If you have any information on the Coxhead or Varityper companies please get in touch!

According to the City of New York’s Municipal Archives, the Hammond Typewriter Company “merged out of existence” on January 20, 1922. It was then reformed in Delaware immediately thereafter. Sometime before 1930, Ralph C. Coxhead purchased the Hammond company, where it had been renamed Vari-Typer.

Ralph C. Coxhead

Ralph C. Coxhead was a successful businessman at this point. Tall, California-born Coxhead, was a natural born tinkerer. A salesman of office machines, he once helped to get Hawaiian sugar growers to use mechanical calculators in place of the Chinese abacus.

Later, in New York, he and his brother Stuart set up Coxhead Corp. as an agency for German Mercedes calculators. When Mercedes exited the mechanical calculator business, Coxhead decided to put his talents to reinventing the Hammond.

A Coxhead mechanical calculator

Through deaths and bankruptcies the Hammond Typewriter Company had become Varit-typer, and was put up for sale. Coxhead purchased everything outright for $300,000, or about $7 million dollars in 2024 currency. The company would play around with the Varityper name for a number of years. First calling it simply a Coxhead, then Coxhead Vari-Typer, and finally in renaming it on May 3rd, 1947 to Varityper.

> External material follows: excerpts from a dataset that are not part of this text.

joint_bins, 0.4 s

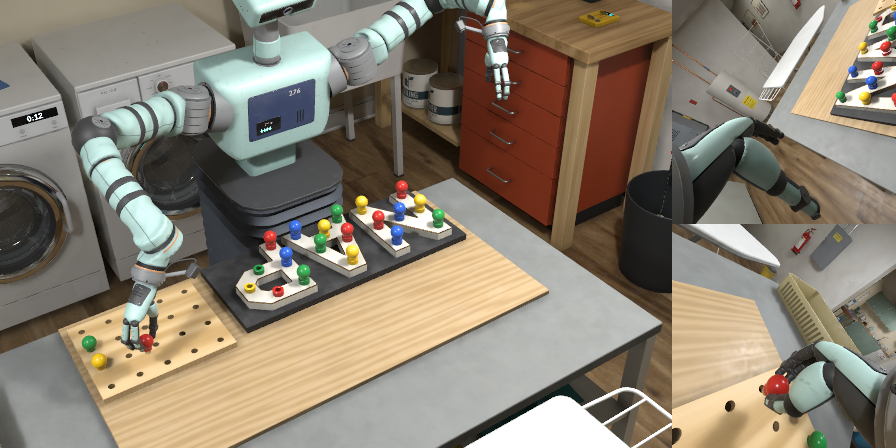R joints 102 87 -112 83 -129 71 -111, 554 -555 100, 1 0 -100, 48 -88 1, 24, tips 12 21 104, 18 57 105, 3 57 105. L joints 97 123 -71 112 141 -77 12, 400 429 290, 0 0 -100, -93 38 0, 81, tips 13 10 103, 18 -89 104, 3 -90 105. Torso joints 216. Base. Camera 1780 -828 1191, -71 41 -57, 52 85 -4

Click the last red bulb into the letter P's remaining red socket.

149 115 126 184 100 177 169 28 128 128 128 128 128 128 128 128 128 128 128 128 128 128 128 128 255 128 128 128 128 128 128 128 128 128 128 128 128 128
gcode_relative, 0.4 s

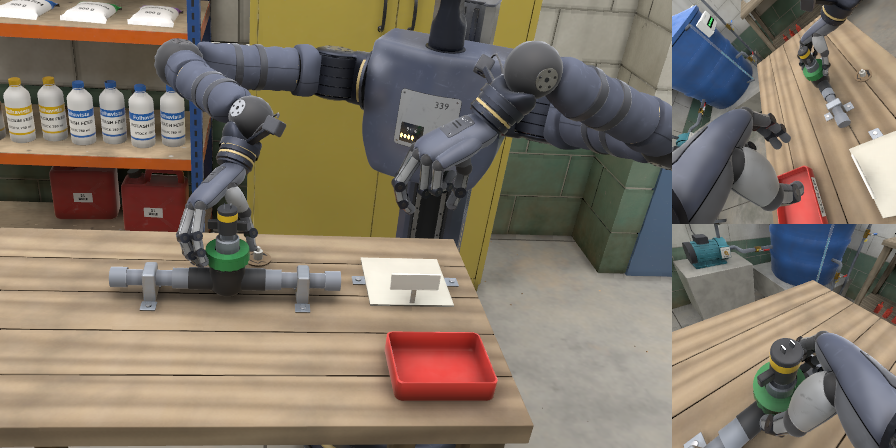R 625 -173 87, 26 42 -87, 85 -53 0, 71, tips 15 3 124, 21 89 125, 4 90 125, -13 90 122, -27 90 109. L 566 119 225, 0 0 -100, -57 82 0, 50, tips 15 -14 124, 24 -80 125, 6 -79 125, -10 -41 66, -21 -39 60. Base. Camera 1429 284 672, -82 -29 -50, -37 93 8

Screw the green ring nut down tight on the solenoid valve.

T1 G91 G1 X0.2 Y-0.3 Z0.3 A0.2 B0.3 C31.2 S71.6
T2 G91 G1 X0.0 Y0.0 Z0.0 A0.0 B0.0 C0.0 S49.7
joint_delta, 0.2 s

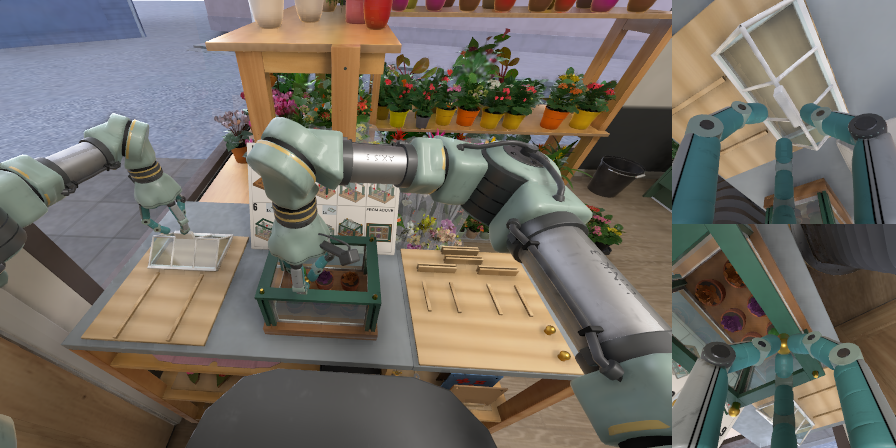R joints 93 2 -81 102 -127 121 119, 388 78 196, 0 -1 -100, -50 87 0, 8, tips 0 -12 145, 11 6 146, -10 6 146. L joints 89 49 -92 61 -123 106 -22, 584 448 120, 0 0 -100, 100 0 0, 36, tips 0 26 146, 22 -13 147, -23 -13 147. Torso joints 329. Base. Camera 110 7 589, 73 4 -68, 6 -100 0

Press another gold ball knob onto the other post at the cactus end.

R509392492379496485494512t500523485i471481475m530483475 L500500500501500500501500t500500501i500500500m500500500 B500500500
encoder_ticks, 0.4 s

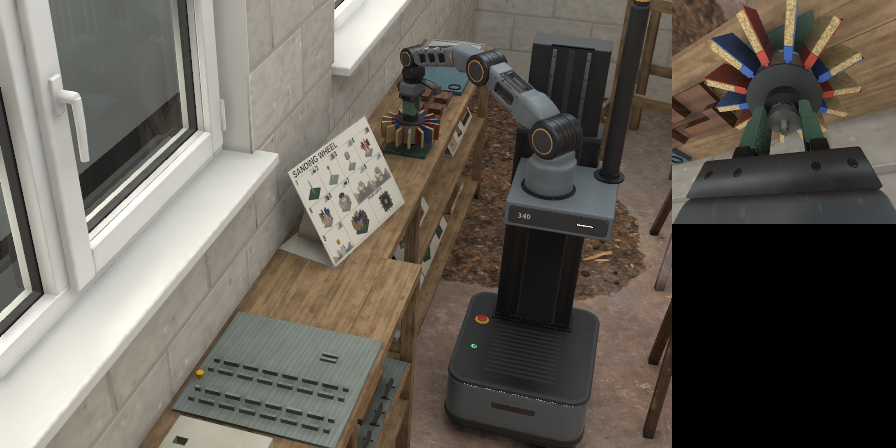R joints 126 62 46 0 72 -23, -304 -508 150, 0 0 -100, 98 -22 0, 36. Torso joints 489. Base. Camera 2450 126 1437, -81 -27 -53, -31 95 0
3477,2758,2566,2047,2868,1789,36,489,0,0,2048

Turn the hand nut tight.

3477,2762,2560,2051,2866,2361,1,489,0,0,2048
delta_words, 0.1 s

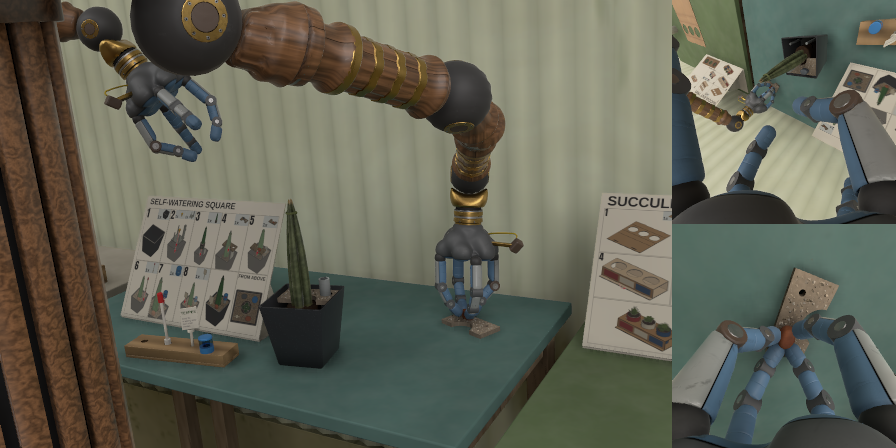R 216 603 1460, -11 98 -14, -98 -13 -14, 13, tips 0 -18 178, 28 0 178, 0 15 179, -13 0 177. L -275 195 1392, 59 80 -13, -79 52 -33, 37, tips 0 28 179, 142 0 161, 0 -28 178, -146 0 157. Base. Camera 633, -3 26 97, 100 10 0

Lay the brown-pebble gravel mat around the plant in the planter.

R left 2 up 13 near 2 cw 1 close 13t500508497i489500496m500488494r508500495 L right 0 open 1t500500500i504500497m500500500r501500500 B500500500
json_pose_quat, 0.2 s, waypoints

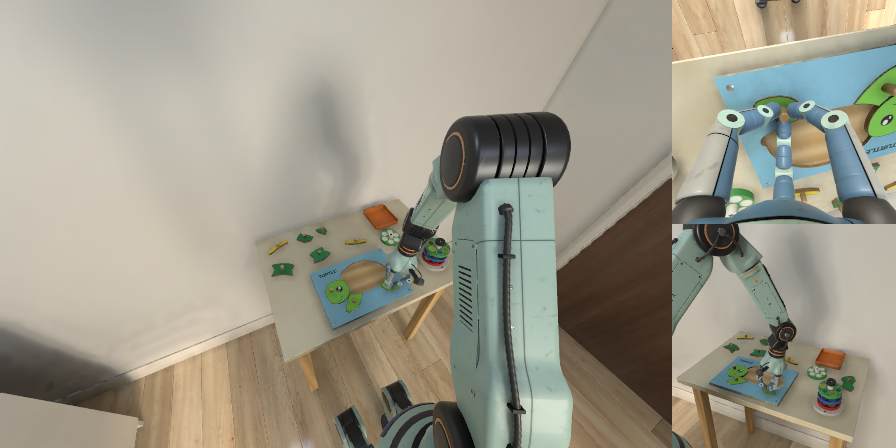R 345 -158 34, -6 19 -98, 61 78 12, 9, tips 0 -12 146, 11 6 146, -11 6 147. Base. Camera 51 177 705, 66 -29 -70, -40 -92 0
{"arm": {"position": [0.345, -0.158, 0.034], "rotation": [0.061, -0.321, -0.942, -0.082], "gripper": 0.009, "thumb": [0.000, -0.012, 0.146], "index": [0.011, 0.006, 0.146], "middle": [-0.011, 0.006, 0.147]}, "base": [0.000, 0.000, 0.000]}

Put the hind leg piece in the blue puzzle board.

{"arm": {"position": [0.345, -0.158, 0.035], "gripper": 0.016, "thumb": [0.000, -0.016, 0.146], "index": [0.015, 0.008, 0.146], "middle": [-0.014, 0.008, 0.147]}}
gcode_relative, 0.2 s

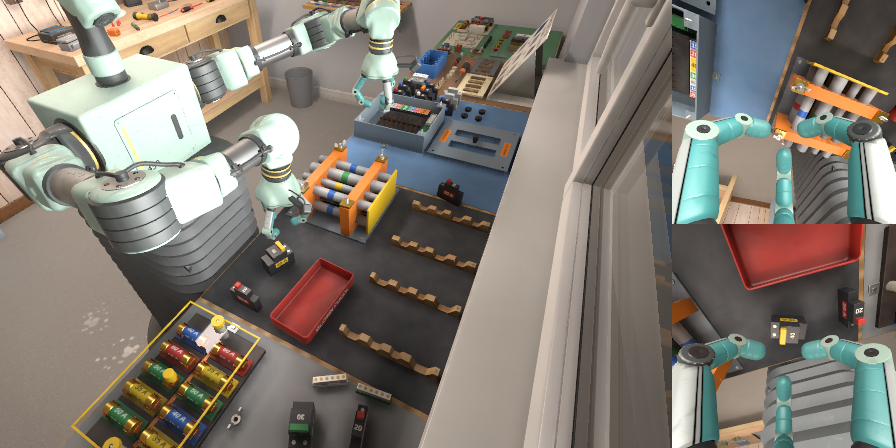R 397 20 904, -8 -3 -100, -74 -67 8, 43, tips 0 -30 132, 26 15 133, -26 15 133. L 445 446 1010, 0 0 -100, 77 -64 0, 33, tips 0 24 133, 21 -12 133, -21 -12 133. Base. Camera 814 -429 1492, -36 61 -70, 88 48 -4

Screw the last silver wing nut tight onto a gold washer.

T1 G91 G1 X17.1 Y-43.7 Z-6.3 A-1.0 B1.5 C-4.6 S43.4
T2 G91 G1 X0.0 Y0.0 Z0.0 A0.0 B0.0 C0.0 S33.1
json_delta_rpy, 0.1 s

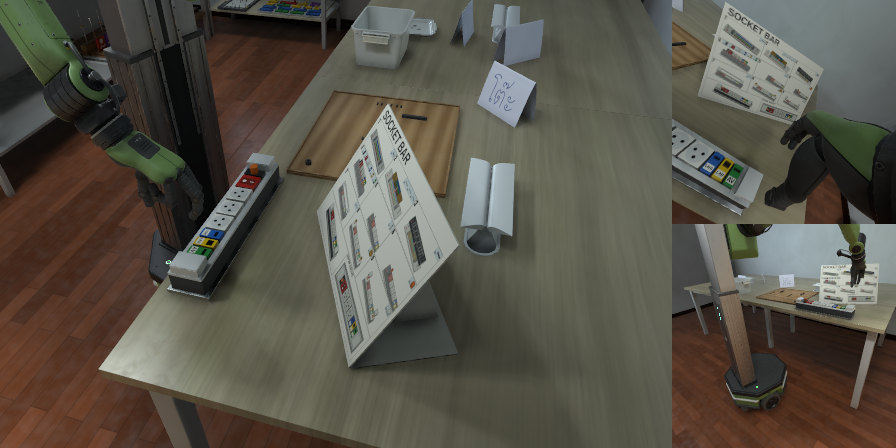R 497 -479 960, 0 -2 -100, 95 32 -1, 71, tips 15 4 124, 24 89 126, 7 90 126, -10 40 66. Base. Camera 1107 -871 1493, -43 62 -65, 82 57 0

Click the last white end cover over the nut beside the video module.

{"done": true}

An early Coxhead branded Varityper, ca 1934

The Varityper is a curious machine in the world of typewriters, particularly electric typing and composing. Coxhead was said to have made a number of improvements to the Hammond, some say over 1,300 of them, and it held a place in the office until 1970 when the company closed for good.

It played a role in the drawn out strike of newspaper composing room employees in Chicago. The Varityper replaced newspaper type cast from hot lead into something easier to use, and faster.

What’s also notable about the Varityper is that underneath all that complex features, it is still very much a Hammond. The shuttles are notable because they were made out of metal. On some later Hammond Multiplex’s, a Varityper shuttle will work, but it may not on early models. It’s a mystery when the official change over, from rubber to metal shuttles, took place.

The Varityper became the composing machine of most advertising, news, and print offices across America. For example, later Varitypers could change the width between letters, justified margins, and increase or decrease the impression with the turn of a knob.

The style and number of shuttles expanded considerably, bringing new fonts and characters, such as a check writer!